November 30, 2016

Mnuchin headed 'foreclosure machine' that foreclosed on 36,000

NPR -  Mnuchin's resume also includes a stint as chairman and CEO of a California bank that's been called a foreclosure machine.

During the depths of the financial crisis, Mnuchin was looking to make profits from the ruins of the housing bust. In 2009, he put together a group of billionaire investors and bought a failed California-based bank, IndyMac.

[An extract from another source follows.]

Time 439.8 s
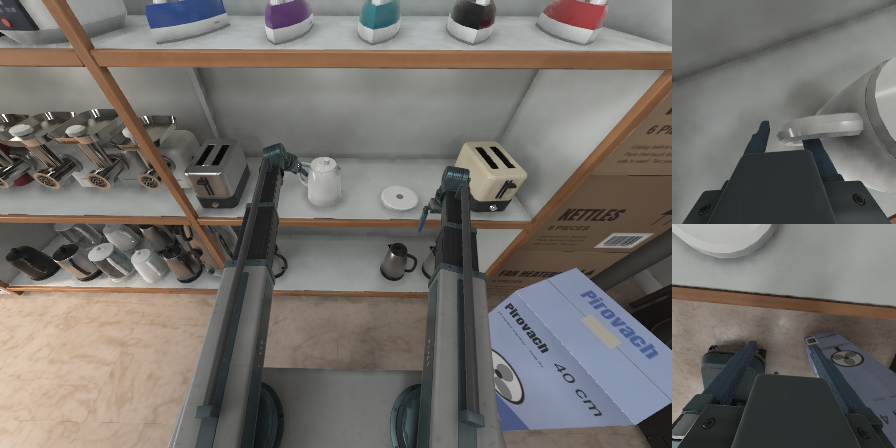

It had been taken over by the Federal Deposit Insurance Corp. after its sketchy mortgage loans went bad.

Mnuchin and his partners bought IndyMac on the condition that the FDIC agree to pay future losses above a certain threshold. They renamed the bank OneWest Bank and, after running it for six years, they sold it last year for a profit, estimated at close to $1.5 billion.

Kevin Stein of the California Reinvestment Coalition, a housing advocacy group, says that profit was made on the backs of suffering California homeowners. "In essence what they did is they bought a foreclosure machine," he says.

According to the coalition, OneWest foreclosed on more than 36,000 homeowners under Mnuchin. During that time, the FDIC made payments to OneWest totaling more $1 billion. Those payments went to the "billionaire investors of OneWest Bank," says Stein, "to cover the cost of foreclosing on working-class, everyday, American folks," many of whom lived in California.